With the race still going to decide who will replace Conservative Party leader and Prime Minister, Theresa May, there is no solution to the Brexit conundrum in sight. There was a sight glimmer of what can only be described as positivity as Boris Johnson showed us his gambling side by giving a no-deal Brexit solution a million to one chance under his watch. Johnson said ‘common sense’ will prevail when a new Brexit Bill is debated in Parliament, but if he’s hoping common sense will be enough to get it through, a million to one chance starts looking juicy.

As expected, the only movements for the GBP against major currencies have been sideways and downwards. The GBP performed weakly against the AUD and NZD, went sideways against the USD and took a couple of backward steps against the Euro. Until Brexit is sorted once and for all (and not a no-deal solution) there isn’t much positivity on the horizon for the GBP, with the only positive being the Bank of England’s decision to leave interest rates on hold.

US/China Trade War simmers as world watches G20

President Trump was seemingly trying to aggravate as many people as possible this week as he took aim at The Federal Reserve for failing to drop interest rates, EU regulators for suing US tech firms, Vietnam for being an “abuser” by allowing Chinese goods to evade US tariffs, China for being eager to finalise a trade deal because their economy ‘going down the tubes’, Japan due to an ‘unequal’ military alliance and to top it all off, India for using Trump’s favourite weapon  of trade destruction against him, tariffs. Phew, did we get everyone?

President Trump also made clear this week that he was prepared to slap China with additional tariffs if negotiations between the countries failed at the G20 summit this weekend. Trump said that while China is “eager for an agreement” now, a deal was already “90 percent” done before talks collapsed back in May.
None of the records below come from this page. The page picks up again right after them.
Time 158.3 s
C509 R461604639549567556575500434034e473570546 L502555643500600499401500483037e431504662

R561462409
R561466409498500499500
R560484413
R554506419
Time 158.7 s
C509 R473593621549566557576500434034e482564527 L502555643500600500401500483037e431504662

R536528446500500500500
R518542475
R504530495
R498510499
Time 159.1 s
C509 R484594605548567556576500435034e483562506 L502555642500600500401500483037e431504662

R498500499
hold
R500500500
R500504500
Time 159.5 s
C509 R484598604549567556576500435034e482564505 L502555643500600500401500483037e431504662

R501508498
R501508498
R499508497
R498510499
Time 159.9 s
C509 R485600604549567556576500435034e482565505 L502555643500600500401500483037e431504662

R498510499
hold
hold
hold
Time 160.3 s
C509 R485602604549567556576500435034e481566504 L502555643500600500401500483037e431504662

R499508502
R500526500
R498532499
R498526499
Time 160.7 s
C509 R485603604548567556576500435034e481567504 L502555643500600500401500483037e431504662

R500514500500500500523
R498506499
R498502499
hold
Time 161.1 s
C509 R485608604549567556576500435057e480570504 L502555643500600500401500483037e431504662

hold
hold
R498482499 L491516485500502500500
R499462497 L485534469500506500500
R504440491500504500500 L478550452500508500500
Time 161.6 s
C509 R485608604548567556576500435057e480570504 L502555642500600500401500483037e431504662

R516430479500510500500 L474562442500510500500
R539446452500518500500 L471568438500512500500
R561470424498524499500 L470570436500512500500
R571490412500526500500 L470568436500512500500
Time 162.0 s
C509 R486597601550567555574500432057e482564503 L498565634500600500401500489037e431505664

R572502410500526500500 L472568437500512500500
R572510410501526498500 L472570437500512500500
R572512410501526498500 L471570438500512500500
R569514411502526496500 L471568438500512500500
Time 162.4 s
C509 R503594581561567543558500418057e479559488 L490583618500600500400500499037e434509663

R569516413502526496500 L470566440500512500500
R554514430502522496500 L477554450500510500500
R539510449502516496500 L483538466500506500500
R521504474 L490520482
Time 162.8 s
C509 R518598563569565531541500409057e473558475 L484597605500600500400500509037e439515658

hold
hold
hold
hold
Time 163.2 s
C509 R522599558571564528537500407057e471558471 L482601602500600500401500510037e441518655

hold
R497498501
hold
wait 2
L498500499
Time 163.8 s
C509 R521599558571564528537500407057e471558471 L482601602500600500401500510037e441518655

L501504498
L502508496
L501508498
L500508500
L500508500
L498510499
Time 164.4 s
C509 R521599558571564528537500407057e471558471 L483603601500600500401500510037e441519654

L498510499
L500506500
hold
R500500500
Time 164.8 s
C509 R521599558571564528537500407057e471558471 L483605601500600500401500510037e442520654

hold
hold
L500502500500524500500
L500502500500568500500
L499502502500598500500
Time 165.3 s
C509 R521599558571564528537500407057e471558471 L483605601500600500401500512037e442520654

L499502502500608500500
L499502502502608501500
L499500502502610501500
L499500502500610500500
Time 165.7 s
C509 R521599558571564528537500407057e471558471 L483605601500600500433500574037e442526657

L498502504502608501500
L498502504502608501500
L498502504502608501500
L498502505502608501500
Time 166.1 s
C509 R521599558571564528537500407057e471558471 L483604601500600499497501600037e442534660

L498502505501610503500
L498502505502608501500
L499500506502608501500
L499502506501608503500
Trump said the US would insist that the same provisions that were previously agreed to, including intellectual property legislation and measures to open the Chinese market to foreign companies are included in the new agreement.

According to the Wall Street Journal, Beijing has some conditions of their own for the US, including:

  1. Removing its recent ban on US technology businesses dealing with Huawei
  2. Removing all recently imposed tariffs on Chinese imports into America
  3. Stopping its attempts to ‘force’ China to buy more US goods


“Tell him he’s dreaming” is a quote that came to mind when I first read them, but hey, we live in crazy times so who knows.

There are incentives for both the United States and China to get negotiations sorted and trade back on track. The United States economy is starting to feel the pinch with the Federal Reserve citing uncertainty surrounding trade policies as a key reason it may cut interest rates. Stock markets have soared and sunk with president’s tariff tweets on China, Mexico and now India. The tariffs have also stunted the Chinese economy, consumer confidence is down, and growth in industrial production has slowed to a snail’s pace.

In a boost for Trump’s tariffs, US GDP came in as expected at a healthy 3.1%, with exports rising by 5.4% and imports dropping 1.9%. Further data showed that consumer spending remains in the doldrums at 0.9%, and while more people may be buying American, they are buying less on the whole.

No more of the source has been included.